Synthesis and antimicrobial activity of N-[5-(4-t-amino-2-butynyl)thio-1,3,4-thiadiazol-2-yl]-2-carbamates

作者：ME Zuhair、A Abu-Al-Teman、FA Hussein、SR Salman、D Al-Dujaili、VF Roche

DOI：10.1016/0223-5234(92)90096-j

日期：1992.3

Three series of 5-thio-1,3,4-thiadiazole carbamates containing alkynyl, aminoalkynyl, alkenyl or alkyl thio substituents have been synthesized as potential antimicrobial agents.
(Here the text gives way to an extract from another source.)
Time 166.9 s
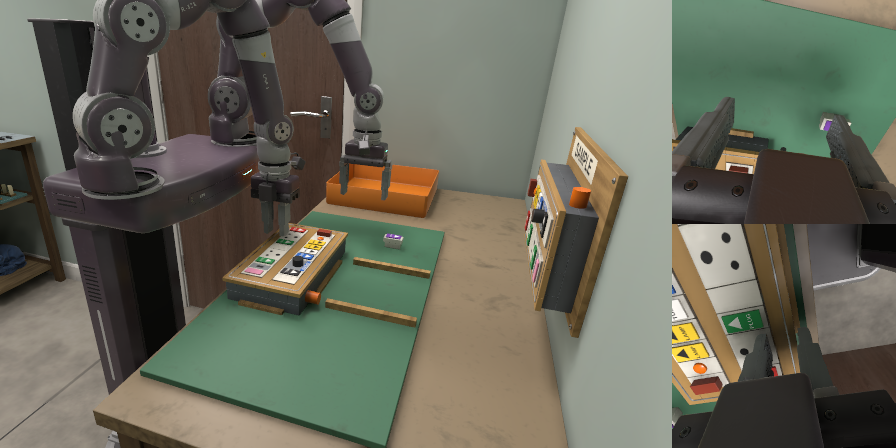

The influence of both the alkynyl linkage and the various terminal nitrogen heterocyclic moieties on antimicrobial activity was assessed utilizing representative Gram-positive, Gram-negative and fungal species. Mannich base analogs containing a 2-ethyl carbamate group and a nitrogen heterocyclic of limited bulk provided the broadest spectrum of antimicrobial activity. The thiadiazole carbamates containing a 5-alkylthio substituent were consistently active against the Pseudomonas and Candida organisms studied. It is concluded that an acetylenic linkage is not an absolute requirement for potent antimicrobial activity in this molecular series, and that the binding sites of the organisms tested exhibit a steric requirement for lipophilic, but non-bulky, amine-containing heterocycles on Mannich base analogs.